Are there any aspects of driving in Formula 1 that you would say have helped your IndyCar career? Marc Cohn

Sato: Well, there are quite a few. F1 and IndyCar are different in many aspects but ultimately it’s both ultimate competitive racing. The things I experienced in F1 might not be able to convert directly into IndyCar but dealing with engineers and team members, the way we set up the car, the importance of usage of tires, pit stops, driving techniques, etc., has many similarities. I had to learn a lot in IndyCar but I have enjoyed exploring the new racing world for me, and everything is very exciting. Certainly, the standing start for the first time in IndyCar history at Toronto worked for me very well! :)

I’m 20 years old, I have no money and no real experience; all I have is a passion and a dream. I just don’t know where to start. How would someone like me make it into racing? Is it possible? Noel Rivera

J.R Hildebrand (2011 Indy 500 runner-up): It’s definitely possible, more difficult, but undoubtedly possible. I think a great way to start in this day and age is to get online driving a real simulated racing program like iRacing and work on all the fundamental techniques of both driving and racing. From there, with that basic knowledge of how things work, you’ll have to get out and feel it for yourself in a go-kart, really the most effective (and cost effective) way to continue to learn. You can do that in an arrive-and-drive setting pretty easily in a lot of places. Then you’ve got to be smart about where you go from there if all is going to plan. Scholarship contests definitely exist in racing, that’s something to keep an eye out for, for sure.

If there was one piece of advice concerning, or knowledge pertaining to, the lifestyle of being a professional racing driver that you wish you would have known at the beginning of your career, what would it be? Thanks for your time! Sean Johnson

Hildebrand: Great question. I think that it’s definitely possible to be blindsided by the time commitment that is required to appease sponsors, manufacturers and other entities, but I also think that is generally ingrained in drivers from a young age in this day and age. For me the element that I wish I had realized played a significant role earlier on is how much the driver becomes an integral part of everything that the team does.
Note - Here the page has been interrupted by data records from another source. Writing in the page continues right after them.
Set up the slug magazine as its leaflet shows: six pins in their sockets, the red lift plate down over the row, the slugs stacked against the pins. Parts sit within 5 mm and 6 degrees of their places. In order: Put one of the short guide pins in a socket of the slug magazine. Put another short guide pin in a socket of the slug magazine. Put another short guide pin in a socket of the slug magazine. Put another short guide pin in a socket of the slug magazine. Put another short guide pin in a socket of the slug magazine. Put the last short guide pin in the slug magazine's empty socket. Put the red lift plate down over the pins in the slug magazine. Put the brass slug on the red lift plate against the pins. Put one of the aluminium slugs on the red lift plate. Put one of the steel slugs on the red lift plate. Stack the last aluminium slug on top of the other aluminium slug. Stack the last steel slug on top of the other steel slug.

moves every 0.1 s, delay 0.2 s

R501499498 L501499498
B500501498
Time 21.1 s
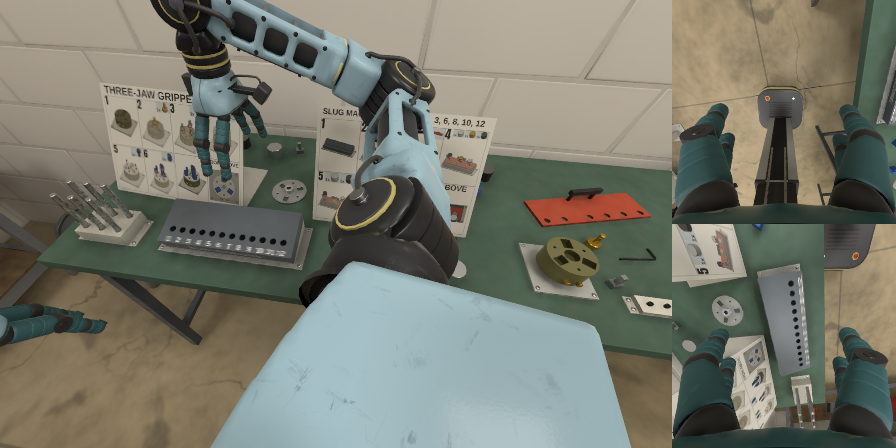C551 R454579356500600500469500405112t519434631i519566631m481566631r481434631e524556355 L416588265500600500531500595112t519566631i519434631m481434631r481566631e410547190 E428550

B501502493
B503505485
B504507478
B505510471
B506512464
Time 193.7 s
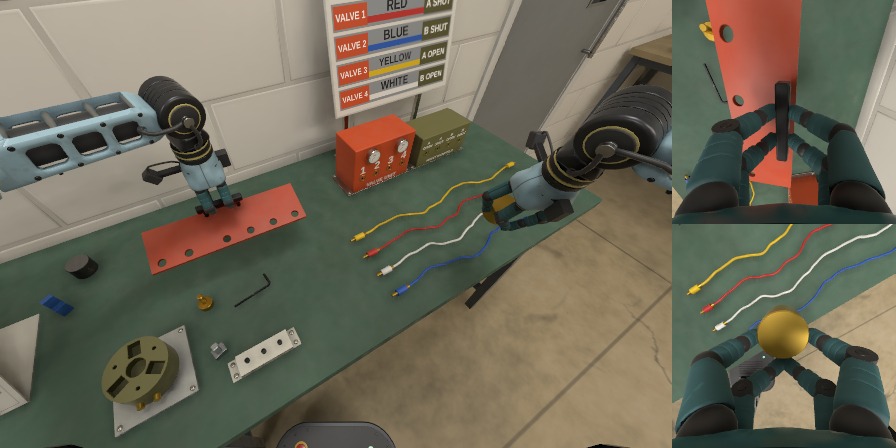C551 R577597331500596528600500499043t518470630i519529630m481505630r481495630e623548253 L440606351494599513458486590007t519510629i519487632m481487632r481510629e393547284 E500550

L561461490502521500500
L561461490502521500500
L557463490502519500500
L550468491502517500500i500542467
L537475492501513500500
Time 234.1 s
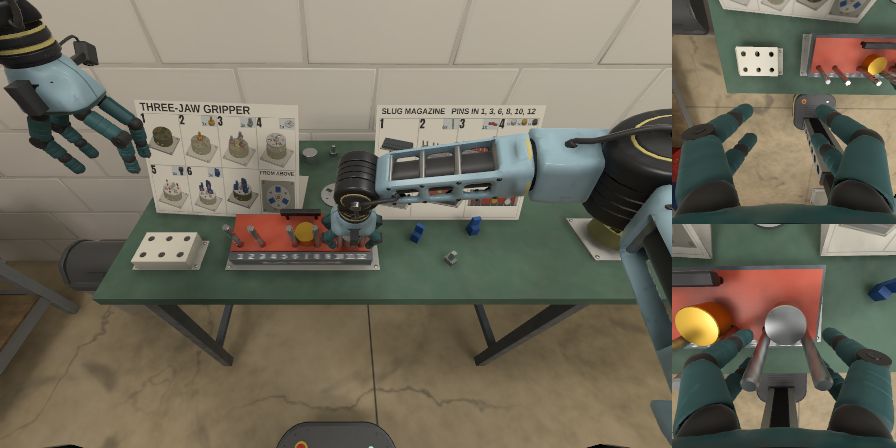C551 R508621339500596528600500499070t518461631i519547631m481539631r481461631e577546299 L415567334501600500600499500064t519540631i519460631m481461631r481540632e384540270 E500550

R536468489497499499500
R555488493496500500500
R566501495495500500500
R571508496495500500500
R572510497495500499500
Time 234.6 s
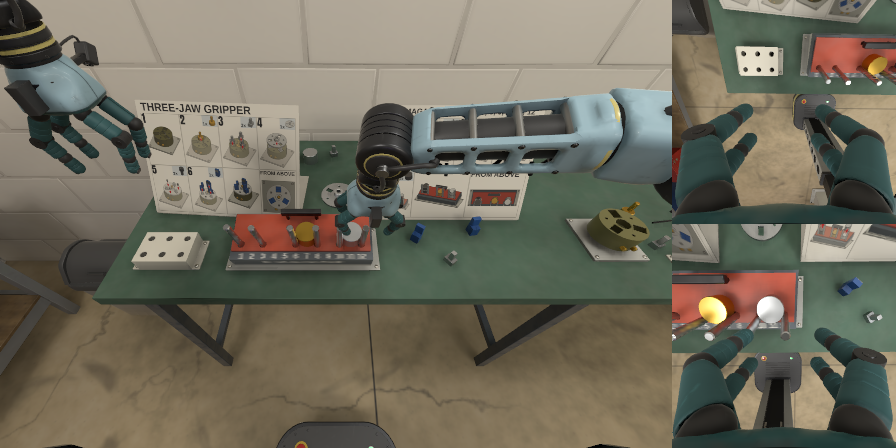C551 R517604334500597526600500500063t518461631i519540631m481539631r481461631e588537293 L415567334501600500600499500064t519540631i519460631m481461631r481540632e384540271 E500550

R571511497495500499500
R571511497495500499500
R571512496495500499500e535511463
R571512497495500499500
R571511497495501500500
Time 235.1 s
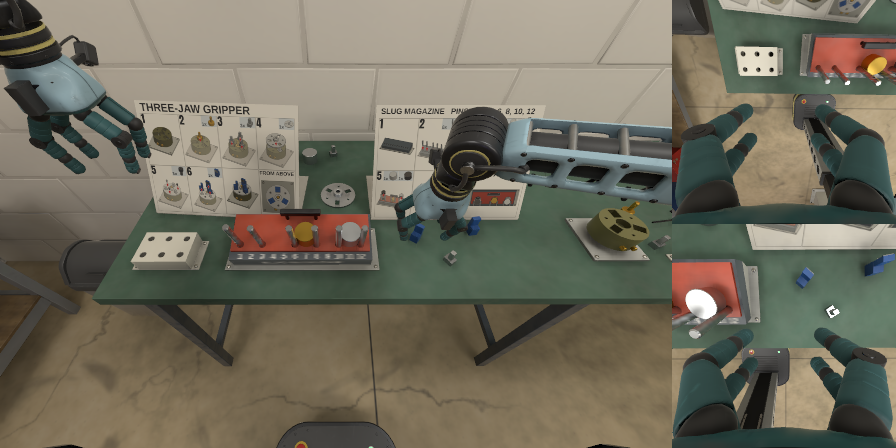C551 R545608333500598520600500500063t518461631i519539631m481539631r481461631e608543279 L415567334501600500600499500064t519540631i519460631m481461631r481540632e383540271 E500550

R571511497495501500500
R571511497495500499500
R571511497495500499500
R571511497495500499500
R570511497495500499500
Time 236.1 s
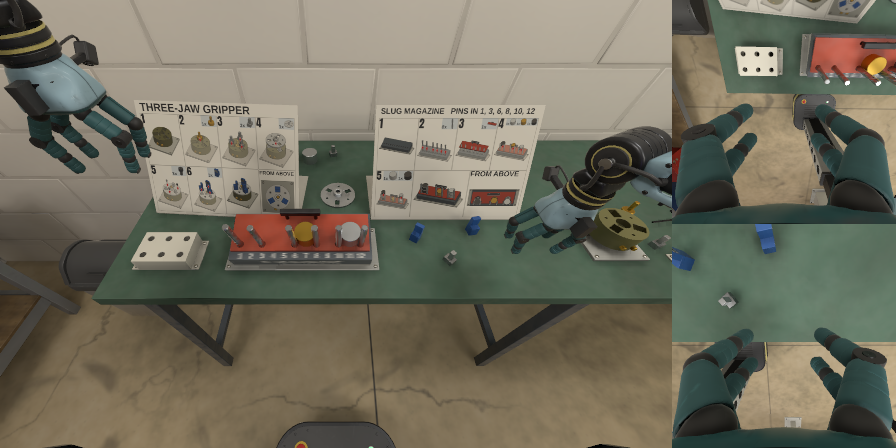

When they hand you the keys to the “big car” as we call it, you also assume a lot of responsibility, much more than at any other level before that. That was the most difficult thing to adjust to for me when I got to the IZOD IndyCar Series.

Tony, in looking back over your successful career, is there any thing you would have done differently in reflection? Thanks. Jack, Aspiring Racer

Tony Kanaan (2013 Indy 500 winner): Jack, I don’t think so. I left Brazil when I was basically a kid and went to Italy because I wanted to be in F1. I did my best there and although I didn’t get to F1, my effort during my years in Europe gave me the opportunity to come to the U.S. and be successful at what I do. Never give up.

Hi Mr. Kanaan, do you have any tips on oval racing for someone who will be doing his first oval race? Thank you. Anonymous

Kanaan: Yes, respect is the word. It’s a steep learning curve and you have to take it one step at a time. Good luck!